1 @ 0x43fb8e 0x4500c5 0x7028d9 0x6f6c3a 0x6dfa93 0x6a0b66 0x6a03f8 0x6a26d2 0x6a1d93 0x88ee7a 0x88ea05 0x88e965 0x88e7f6 0x89618e 0x89537e 0x8a2a5f 0x470b01
#	0x7028d8	net/http.(*persistConn).roundTrip+0x978								/usr/lib/go-1.21/src/net/http/transport.go:2652
#	0x6f6c39	net/http.(*Transport).roundTrip+0x799								/usr/lib/go-1.21/src/net/http/transport.go:604
#	0x6dfa92	net/http.(*Transport).RoundTrip+0x12								/usr/lib/go-1.21/src/net/http/roundtrip.go:17
#	0x6a0b65	net/http.send+0x605										/usr/lib/go-1.21/src/net/http/client.go:260
#	0x6a03f7	net/http.(*Client).send+0x97									/usr/lib/go-1.21/src/net/http/client.go:181
#	0x6a26d1	net/http.(*Client).do+0x911									/usr/lib/go-1.21/src/net/http/client.go:724
#	0x6a1d92	net/http.(*Client).Do+0x12									/usr/lib/go-1.21/src/net/http/client.go:590
#	0x88ee79	github.com/influxdata/influxdb-client-go/v2/api/http.(*service).DoHTTPRequestWithResponse+0x339	/home/poseidon/go/pkg/mod/github.com/influxdata/influxdb-client-go/v2@v2.13.0/api/http/service.go:138
#	0x88ea04	github.com/influxdata/influxdb-client-go/v2/api/http.(*service).DoHTTPRequest+0x24		/home/poseidon/go/pkg/mod/github.com/influxdata/influxdb-client-go/v2@v2.13.0/api/http/service.go:110
#	0x88e964	github.com/influxdata/influxdb-client-go/v2/api/http.(*service).doHTTPRequestWithURL+0xe4	/home/poseidon/go/pkg/mod/github.com/influxdata/influxdb-client-go/v2@v2.13.0/api/http/service.go:106
#	0x88e7f5	github.com/influxdata/influxdb-client-go/v2/api/http.(*service).DoPostRequest+0x55		/home/poseidon/go/pkg/mod/github.com/influxdata/influxdb-client-go/v2@v2.13.0/api/http/service.go:98
#	0x89618d	github.com/influxdata/influxdb-client-go/v2/internal/write.(*Service).WriteBatch+0x2cd		/home/poseidon/go/pkg/mod/github.com/influxdata/influxdb-client-go/v2@v2.13.0/internal/write/service.go:299
#	0x89537d	github.com/influxdata/influxdb-client-go/v2/internal/write.(*Service).HandleWrite+0x57d		/home/poseidon/go/pkg/mod/github.com/influxdata/influxdb-client-go/v2@v2.13.0/internal/write/service.go:165
#	0x8a2a5e	github.com/influxdata/influxdb-client-go/v2/api.(*WriteAPIImpl).writeProc+0x13e			/home/poseidon/go/pkg/mod/github.com/influxdata/influxdb-client-go/v2@v2.13.0/api/write.go:192

Still, some of the InfluxDB data cannot be sent to our monitoring server

I agree. Maybe it's the network or maybe it's our InfluxDB server. Next to issues for Points 2 and 3, let's create an issue checking for warnings in our InfluxDB server logs to rule out the possibility of our InfluxDB server having (overload) issues?!

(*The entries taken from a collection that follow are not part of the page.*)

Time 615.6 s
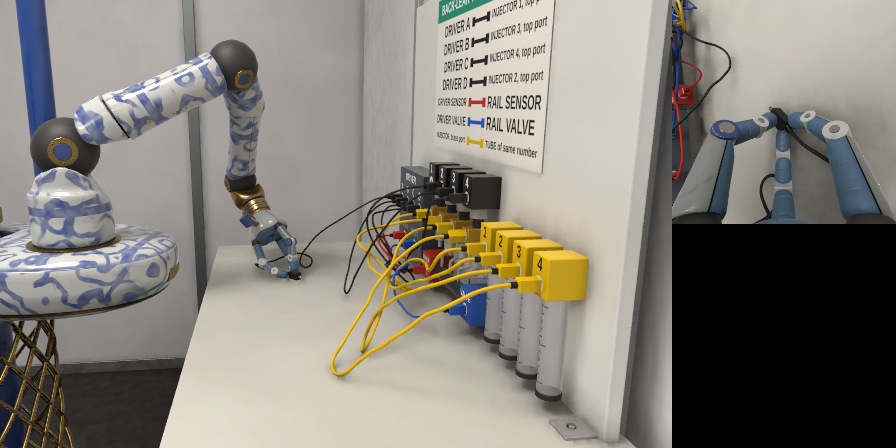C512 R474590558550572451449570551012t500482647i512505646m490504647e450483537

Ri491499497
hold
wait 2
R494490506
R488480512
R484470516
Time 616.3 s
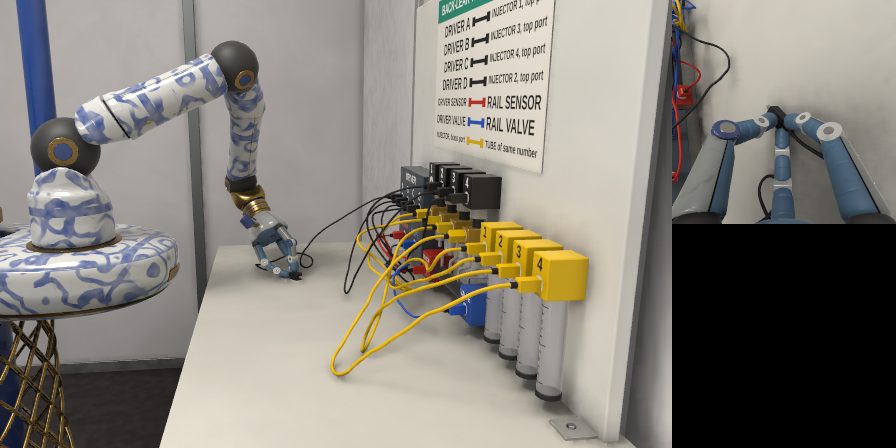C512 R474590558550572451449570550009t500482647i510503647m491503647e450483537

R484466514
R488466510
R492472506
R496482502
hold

Great! This occurrence confirms our assumption.

Awesome, and nice findings with a great explanation 👍👍

Next to issues for Points 2 and 3, [...]

Yes, let's create these and close this (current) issue.

an issue checking for warnings in our InfluxDB server logs to rule out the possibility of our InfluxDB server having (overload) issues?!

Actually, I saw this partially of issue 3, but maybe I was combining too much. My idea was that we can only improve the reliability, if we know what the current issue is. However, I am also fine with a dedicated one ...


From my point of view, we can also merge #545, but I'll leave that for you.